Another reason why neurons become damaged is diabetic microvascular disorders where the presence of glucose changes the consistency of the blood. The capillaries also thicken in response. This means less oxygen and nutrients are transported to various tissues, including nerve tissue.
Diabetics are more likely to suffer from localized neurological disorders such as carpal tunnel syndrome and ulnar neuropathy at the elbow (cubital tunnel syndrome). The less common diabetic amyotrophy describes an associated motor neuron disorder that leads to muscle wasting and weakness, especially in the legs, and low-level reflex responses.
Motor neuron diseases (MNDs) are progressive neurological disorders that affect skeletal muscle activity. Problems with walking, speaking, swallowing, and even breathing can develop over time. Men are more likely to develop motor neuron disease and this group of diseases can affect approximately one man in every 100,000; around 3 women in every 100,000 are at risk. Often symptoms do not begin to occur until later on in life.
Most health departments provide fact sheets about motor neuron disease. Diseases can be inherited or develop during one’s lifetime. The upper motor neurons, lower motor neurons, or both can be affected. Upper motor neurons travel from the brain to the cranial nerves or spinal cord; lower motor neurons from the spinal cord to the muscles.
Sensory neurons are much less affected and an affected person will not experience cognitive changes. While the cause of ALS is not known, much research is being done as only 10% of sufferers survive longer than ten years after diagnosis. If you raised money during the Ice Bucket Challenge in the summer of 2014, you were supporting ALS research.
The most common form of motor neuron disease is amyotrophic lateral sclerosis (ALS) or Lou Gehrig’s disease. This disease tends to develop after the age of forty and the first symptoms are generalized muscle weakness and stiffness. As these symptoms are seen as age-related, they are often ignored.
It has been noted that some professional-level sports seem to be a risk factor, specifically those linked to repetitive head trauma such as football, soccer (‘heading’ the ball), and boxing.

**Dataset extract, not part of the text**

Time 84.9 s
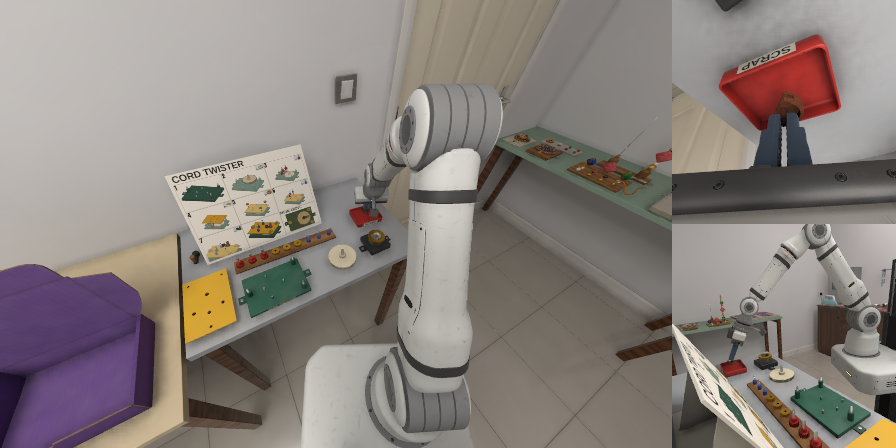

Pediatric motor neuron disease occurs before the age of eighteen and is the result of an inherited gene mutation. Floppy baby syndrome or spinal muscular atrophy (SMA) is the leading genetic cause of death in children under two years.
When born, babies with SMA have trouble sucking, swallowing, and breathing. They do not cry when they are born. The mildest form of SMA is not immediately detectable but the child will be slow to walk and can only manage this activity for very short periods. These children nearly always require a wheelchair as they become older; the mild form of the disease is not fatal.
An artificial neuron is a mathematically-based connection point in a (currently) artificial neural network. Computational neurobiologists use artificial neuron networks to simulate biological neuron circuits.
These simulated networks have led to the recent development of ‘bionic’ neurons at the University of Bath in the UK and in collaboration with scientists from Bristol (UK), Zurich (CH), and Auckland (NZ) Universities. To develop this microchip, they used artificial neuron networks to bypass the complex biological processes that make initial stages much more complicated. These tiny chips receive and process presynaptic messages and transmit them to postsynaptic cells in models. Research is now moving towards tests on living neurons.
It is hoped that artificial neurons will put an end to sensory and motor neuron diseases. The scope of artificial neurons is huge, and this new technology may cure a whole host of chronic neurological disorders.